The real miracle, therefore, is neither the burning bush nor
the set of horrible plagues nor the great wall of water, but
rather the ongoing, persistent presence of God, who chooses
this covenant people not because they are so faithful, but because
they are so oppressed, this God who is a God of justice and
righteous and deliverance.
One more parade. Perhaps you experienced “March of the
Penguins” this summer. If you did, you know what I am
talking about; if you didn’t, you must. “March of
the Penguins” is a beautiful and poignant documentary
about the emperor penguins of the Antarctic, and their journeys
of family and survival. Just watching the movie can make you
feel many things, including very cold. There are heart-breaking
moments as well, or, as one friend said, “nature is not
pretty.” And I did wonder if the filmmakers sought to
make the penguins a little too much like we humans.
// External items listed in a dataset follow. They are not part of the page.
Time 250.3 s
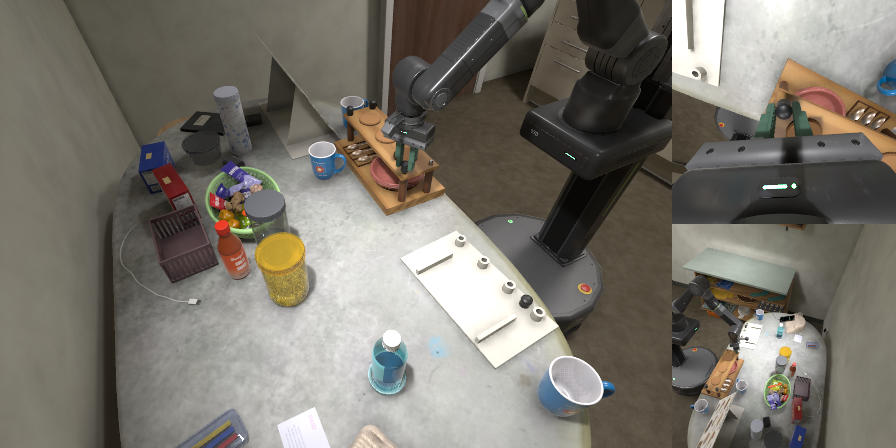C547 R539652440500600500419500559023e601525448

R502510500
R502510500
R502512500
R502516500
Nonetheless,
you will be inspired by tenacious persistence in the face of
very long odds, and you will be touched by the bonds of family
and community that form in the very rhythms of life and death.
Two images stand out, from many powerful ones. The penguins
waddle, mostly, but every once in a while, when faced with a
barrier or a long straightaway, they flop on their bellies and
glide for awhile. Their movement from place to place is adaptable
and inventive and creative. At our best, we are like that. At
its best, the church is like that.
And at our best, we are willing to take risks, because from
time to time, the long black-and-white column of parade marchers
gets lost, and one lone penguin ventures out, and the rest need
to decide whether to follow or not. And they do. And they get
to where they need to get, whether it’s food, or their
mate, or their offspring, or their community, through vulnerable
risk-taking.
Our God is a God of exoduses, who notices us and takes up our
cause and who calls us into unlikely movements, like penguins
on the march or horses on parade, from here to there, from separation
to reconciliation, from enslavement to emancipation, from isolation
to community, from Egypt to the promised land.
And never because of who we are, but because of who God is,
the great “I am,” who invites us just as we are
and transforms us into who we are called to be. So we come,
we come, this day, this Rally Day, and for the extraordinary
journey that lies ahead. We come. Amen.